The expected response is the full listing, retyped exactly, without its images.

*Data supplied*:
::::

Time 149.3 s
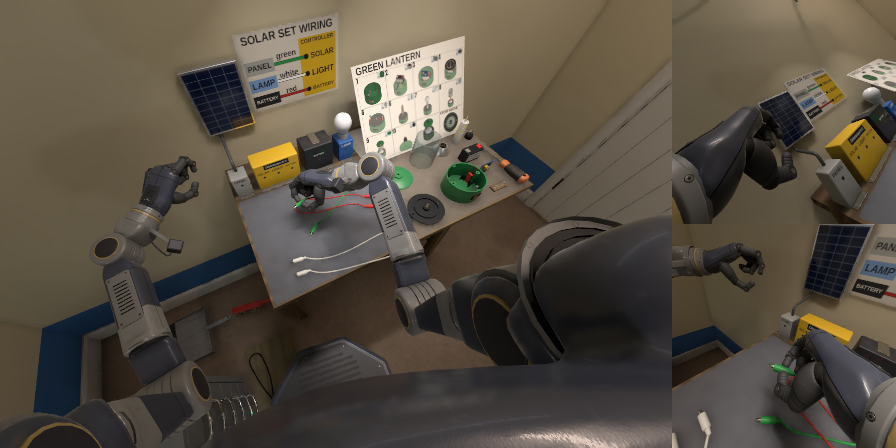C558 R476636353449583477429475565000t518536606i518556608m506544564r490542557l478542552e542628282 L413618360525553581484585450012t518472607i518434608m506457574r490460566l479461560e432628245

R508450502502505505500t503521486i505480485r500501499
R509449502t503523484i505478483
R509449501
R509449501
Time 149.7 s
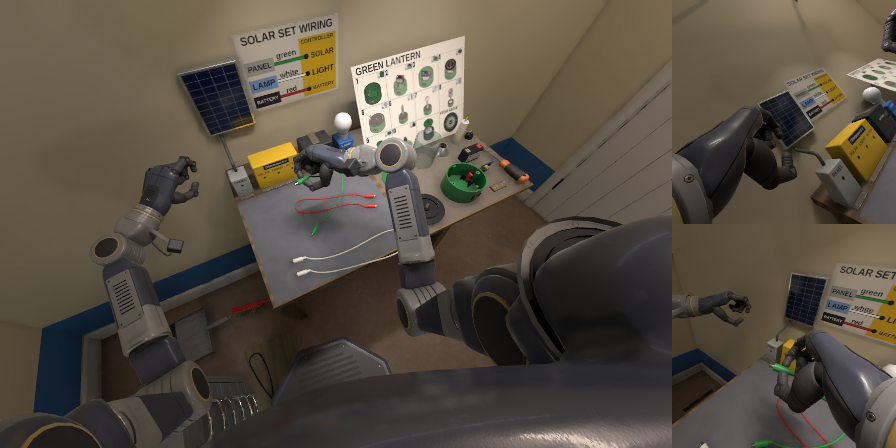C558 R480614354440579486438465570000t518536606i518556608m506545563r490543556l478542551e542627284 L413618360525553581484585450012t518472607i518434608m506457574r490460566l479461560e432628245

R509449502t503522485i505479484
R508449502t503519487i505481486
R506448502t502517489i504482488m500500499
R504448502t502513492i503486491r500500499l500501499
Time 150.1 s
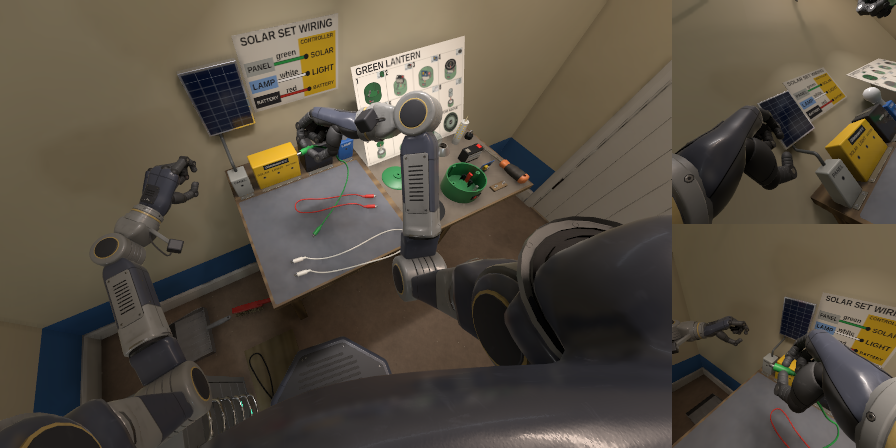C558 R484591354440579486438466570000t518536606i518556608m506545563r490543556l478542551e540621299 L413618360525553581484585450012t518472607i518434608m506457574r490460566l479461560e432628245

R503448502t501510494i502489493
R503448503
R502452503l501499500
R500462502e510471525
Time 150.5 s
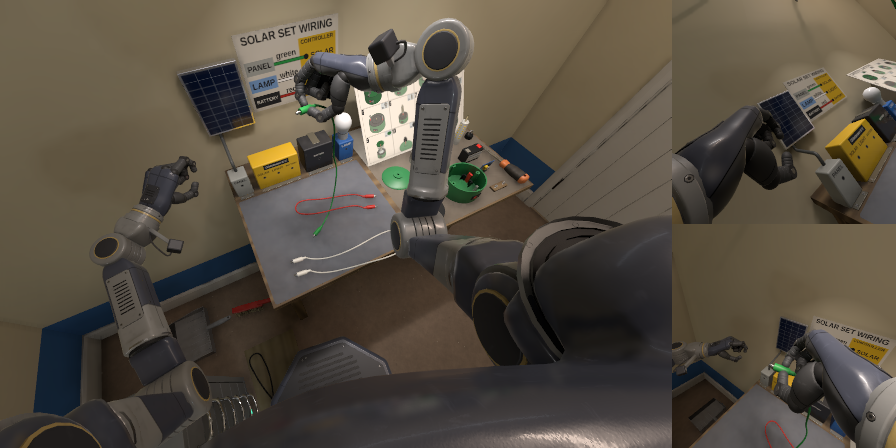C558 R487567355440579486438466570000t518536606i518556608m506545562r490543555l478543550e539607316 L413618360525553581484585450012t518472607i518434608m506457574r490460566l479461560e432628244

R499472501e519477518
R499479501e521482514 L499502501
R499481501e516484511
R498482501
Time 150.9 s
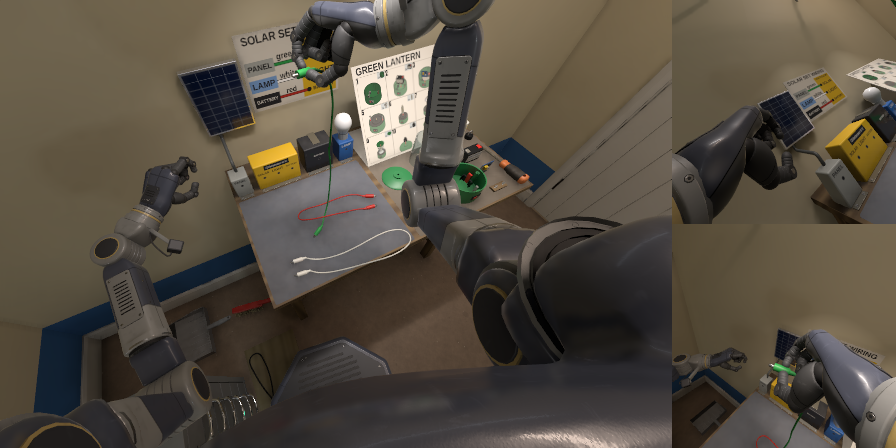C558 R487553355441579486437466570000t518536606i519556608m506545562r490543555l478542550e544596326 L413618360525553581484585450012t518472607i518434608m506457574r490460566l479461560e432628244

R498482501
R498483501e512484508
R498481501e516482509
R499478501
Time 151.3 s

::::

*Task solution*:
Time 149.3 s
C558 R476636353449583477429475565000t518536606i518556608m506544564r490542557l478542552e542628282 L413618360525553581484585450012t518472607i518434608m506457574r490460566l479461560e432628245

R508450502502505505500t503521486i505480485r500501499
R509449502t503523484i505478483
R509449501
R509449501
Time 149.7 s
C558 R480614354440579486438465570000t518536606i518556608m506545563r490543556l478542551e542627284 L413618360525553581484585450012t518472607i518434608m506457574r490460566l479461560e432628245

R509449502t503522485i505479484
R508449502t503519487i505481486
R506448502t502517489i504482488m500500499
R504448502t502513492i503486491r500500499l500501499
Time 150.1 s
C558 R484591354440579486438466570000t518536606i518556608m506545563r490543556l478542551e540621299 L413618360525553581484585450012t518472607i518434608m506457574r490460566l479461560e432628245

R503448502t501510494i502489493
R503448503
R502452503l501499500
R500462502e510471525
Time 150.5 s
C558 R487567355440579486438466570000t518536606i518556608m506545562r490543555l478543550e539607316 L413618360525553581484585450012t518472607i518434608m506457574r490460566l479461560e432628244

R499472501e519477518
R499479501e521482514 L499502501
R499481501e516484511
R498482501
Time 150.9 s
C558 R487553355441579486437466570000t518536606i519556608m506545562r490543555l478542550e544596326 L413618360525553581484585450012t518472607i518434608m506457574r490460566l479461560e432628244

R498482501
R498483501e512484508
R498481501e516482509
R499478501
Time 151.3 s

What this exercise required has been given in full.